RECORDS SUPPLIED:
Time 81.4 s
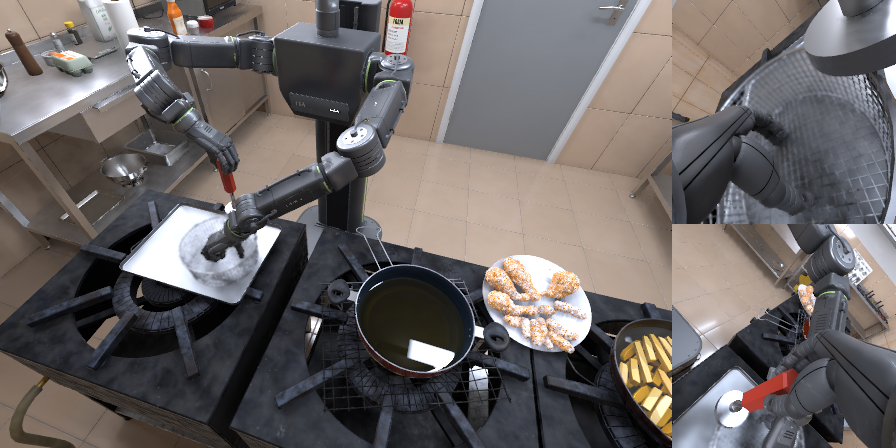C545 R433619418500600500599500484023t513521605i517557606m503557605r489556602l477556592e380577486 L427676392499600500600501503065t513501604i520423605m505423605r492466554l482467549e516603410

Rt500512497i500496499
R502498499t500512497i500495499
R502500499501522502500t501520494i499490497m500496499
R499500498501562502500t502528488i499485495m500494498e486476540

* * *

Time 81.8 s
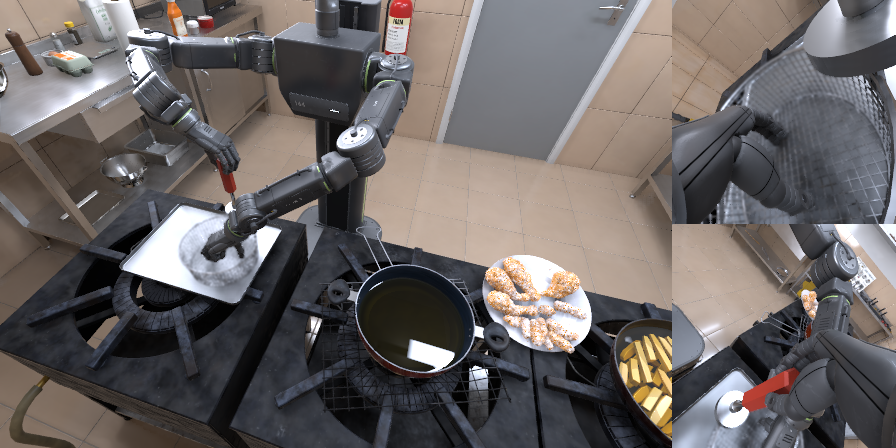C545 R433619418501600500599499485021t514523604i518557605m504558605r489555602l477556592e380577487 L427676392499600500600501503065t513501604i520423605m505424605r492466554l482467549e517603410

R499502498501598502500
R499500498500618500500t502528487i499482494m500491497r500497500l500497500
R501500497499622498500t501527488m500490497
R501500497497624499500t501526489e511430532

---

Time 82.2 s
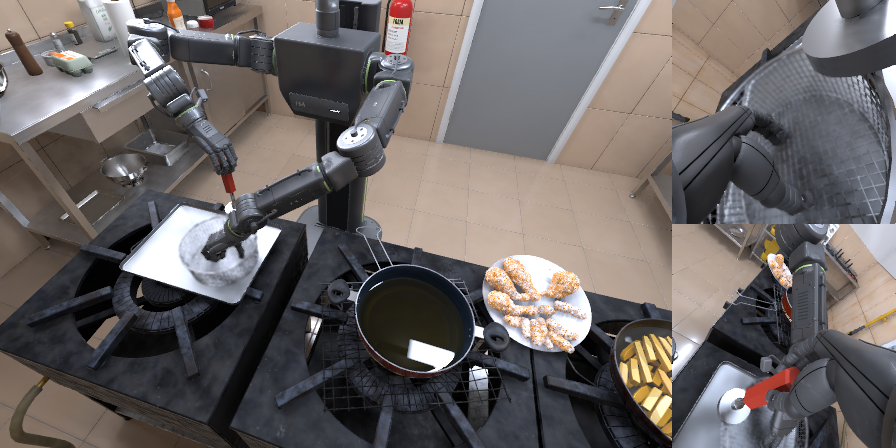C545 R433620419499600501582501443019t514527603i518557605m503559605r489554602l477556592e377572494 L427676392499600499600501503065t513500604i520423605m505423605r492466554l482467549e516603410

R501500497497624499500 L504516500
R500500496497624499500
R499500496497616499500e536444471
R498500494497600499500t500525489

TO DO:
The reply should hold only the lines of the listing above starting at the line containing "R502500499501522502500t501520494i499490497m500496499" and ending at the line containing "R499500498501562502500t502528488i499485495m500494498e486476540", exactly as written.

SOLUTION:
R502500499501522502500t501520494i499490497m500496499
R499500498501562502500t502528488i499485495m500494498e486476540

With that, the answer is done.